Dopo una prima parte di innocenza fanciullesca giocata fra le risate per i rutti a tavola e ludici blocchi stradali, arriva dirompente la guerra civile, e Agu assiste alle brutali uccisioni del padre e del fratello per poi essere catturato e costretto, a soli nove anni, a diventare un bambino soldato sotto l’egida di uno spocchioso comandante interpretato da Idris Elba. Sin dal periodo di addestramento, si susseguono tutti i possibili cliché del caso, dalla paura all’uccisione del primo uomo, dai crimini di guerra all’innocenza ritrovata con una corsa finale verso il mare che vorrebbe tendere ai 400 Colpi di Truffaut, ma si avvicina piuttosto all’offensivo I Bambini Sanno di Veltroni. Fukunaga strizza continuamente l’occhio al pubblico, alternando esplosioni di violenza ai limiti del gratuito (l’esecuzione con il machete, la donna uccisa durante uno stupro solo perché gli ricorda la madre, un susseguirsi di sequenze filmate a mano che sembrano quasi fare il verso al già evitabile Salvate il Soldato Ryan, il ratto delle prostitute in città in seguito ad un colpo partito accidentalmente) ad apparentemente infiniti istanti di uno strazio che mai diventa empatico, ma risulta piuttosto appiattito da un buonismo sempliciotto, privo di un reale cuore alla base quanto ammiccante nel ricordare continuamente quanto la guerra sia brutta e rovini le persone. Fino al cartello finale, nel quale si ricorda espressamente e per iscritto che i bambini non devono fare i soldati.
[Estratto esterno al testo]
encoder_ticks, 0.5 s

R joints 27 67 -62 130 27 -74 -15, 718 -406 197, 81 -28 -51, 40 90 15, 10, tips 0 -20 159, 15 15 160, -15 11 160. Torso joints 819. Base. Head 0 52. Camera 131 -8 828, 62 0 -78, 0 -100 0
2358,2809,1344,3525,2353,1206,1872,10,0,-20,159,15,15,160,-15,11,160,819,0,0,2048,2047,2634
Cary Fukunaga firma un prodotto che gronda, dalle pieghe narrative, un’infinità di problemi etici. È un film furbo, avido, teso alla cassetta quanto privo di reali ambizioni artistiche, umane o concettuali. Un film studiato a tavolino per concorrere agli Oscar, che si finge impegnato dimenticando che non basta l’argomento per fare il Cinema. Un film che vorrebbe essere duro, ma che non riesce mai ad essere un reale pugno nello stomaco, troppo impegnato a procedere in un impersonale accumulo delle tragedie narrate dalla voce off di Agu. Tratto dal libro omonimo di Uzodinma Iweala, Beasts of No Nation tralascia o quasi tutti gli intenti antropologici della fonte, limitandosi ad essere uno sterile pamphlet sull’infanzia violata, incapace di compiere una reale riflessione su una società di guerriglieri, politici corrotti, bambini poveri, radici e tradizioni che vengono calpestate ed estirpate. In questo senso, quello di Fukunaga è un film profondamente sbagliato, un’occasione perduta che non meriterebbe una vetrina importante come il Concorso veneziano. Ma che piacerà, e parecchio, all’elettorato democratico negli States.